Adoptees are individuals, built from the hopes of one family and the loss of another; our genetics dictate who we are and whatever health problems we’ll experience–respect that.
But if we really want to help adoptive parents ensure adoptees get the best care–as it is, the adoptee should ALWAYS be the focus–guilting them into believing their child is damaged won’t help. Adoptive parents absolutely should listen to adoptees and their tapestry of mental health concerns; these are important stories and can guide a parent’s overall parenting approach. Good parents welcome advice; excellent parents incorporate it into their lives. But our horror stories shouldn’t be used as punishments for adoptive families. Instead, they should be guideposts for what not to do, and how to do adoption better.
An adoptee’s horror story shouldn’t be used as a punishment for existing adoptive parents.
Just remember that our mental health issues aren’t everyone’s pain. It’s ours and we should own it and feel welcome to express it. It’s not a tool, though, or an instrument to frighten others into listening to us. No one else has a responsibility to fix our disorders, but they do have the responsibility to listen.
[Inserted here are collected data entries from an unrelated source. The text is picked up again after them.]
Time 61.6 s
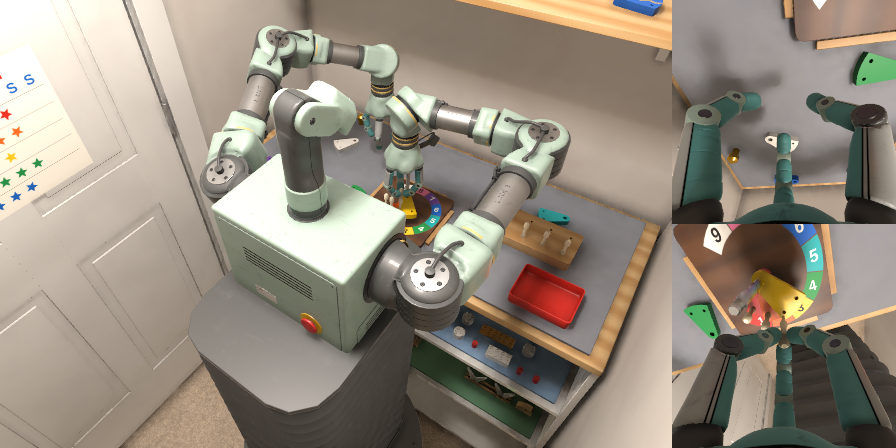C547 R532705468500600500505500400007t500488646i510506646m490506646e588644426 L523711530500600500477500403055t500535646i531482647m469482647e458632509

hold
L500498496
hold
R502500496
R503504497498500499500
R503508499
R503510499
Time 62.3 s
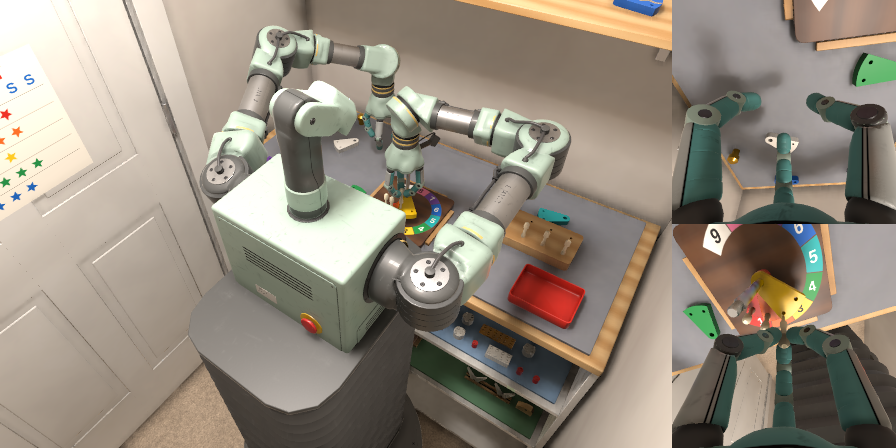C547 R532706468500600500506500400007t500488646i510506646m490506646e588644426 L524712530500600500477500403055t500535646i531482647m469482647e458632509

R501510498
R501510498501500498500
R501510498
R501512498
Adoptive parents don’t have a responsibility to fix our problems, but they do have the responsibility to listen.
If you are struggling and have discussed it with your therapist, I’d highly recommend Princeton House (associated with Penn Medicine) as an intensive outpatient treatment center for trauma, mood disorders, and more. They’re located throughout New Jersey and offer services for adolescents, women-only, and men. But IOP is no joke! Discuss with your doctor and see if it’s right for you. Oh, and I’m not affiliated with them at all!
Also, I’m very much against self-diagnosed PTSD and other such things. Please find support because self-diagnosis is dangerous.